The client called after I answered complaint, to help him with something on a problem he complained on and I helped him on multiple times. One Health pro who could have help him (outside insurance Co) did not want to take the time.

Their office called once after the complaint too. I told the client and the office staff to call Customer service. Luckily I was away from client's file when he & office called. I did answer best I could and was pleasant, but not overly friendly. Definitely did not go out on a limb and did not extend as much time with them as I could have .

Remember , the agent ALWAYS will be first to blame. Will ALWAYS be easiest to tag. I think. That may not be totally
unfair either. The Agent markets and has immediate financial
gain when the application is signed.

That means if you want to get ahead in the business,
make a lot of money and help a lot of people including yourself and your family, then you may need to record / document all of your interactions.

Memory is not good but ink lasts a lifetime.

The old adage "the one with the most notes wins" is not
trivial when it comes to protecting your reputation
and career.
 
I had a complaint against me at the Missouri DOI from a MAPD client.

Long story short, I was in the clear. Missouri Medicaid had dropped him prior to us meeting and he did not understand why things were still not free (even after I showed him all the co-pays).

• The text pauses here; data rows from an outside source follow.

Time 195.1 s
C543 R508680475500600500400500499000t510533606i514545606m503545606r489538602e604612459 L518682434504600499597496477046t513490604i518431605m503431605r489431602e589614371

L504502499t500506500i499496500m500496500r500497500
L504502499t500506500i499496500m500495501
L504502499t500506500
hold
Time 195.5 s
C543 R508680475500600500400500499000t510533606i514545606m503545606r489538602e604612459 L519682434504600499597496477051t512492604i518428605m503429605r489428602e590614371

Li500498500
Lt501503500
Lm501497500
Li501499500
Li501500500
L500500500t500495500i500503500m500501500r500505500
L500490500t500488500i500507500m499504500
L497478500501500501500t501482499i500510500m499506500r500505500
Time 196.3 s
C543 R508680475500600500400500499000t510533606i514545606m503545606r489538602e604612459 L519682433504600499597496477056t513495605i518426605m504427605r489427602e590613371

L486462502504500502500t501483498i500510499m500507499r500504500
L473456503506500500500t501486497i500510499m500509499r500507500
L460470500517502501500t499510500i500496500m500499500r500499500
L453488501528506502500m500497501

Never a fun situation. The Missouri DOI has no idea what is going on.

They did ask me in a letter explaining my appointment to explain how the low income subsidy worked with social security. I sent them a tri-fold brochure from Social Security and informed them to call the 800 number on the back. I knew it was a risk but after the prior letters (there were 4 total) I knew the person I was talking to did not have any idea how Medicare or Medicaid worked.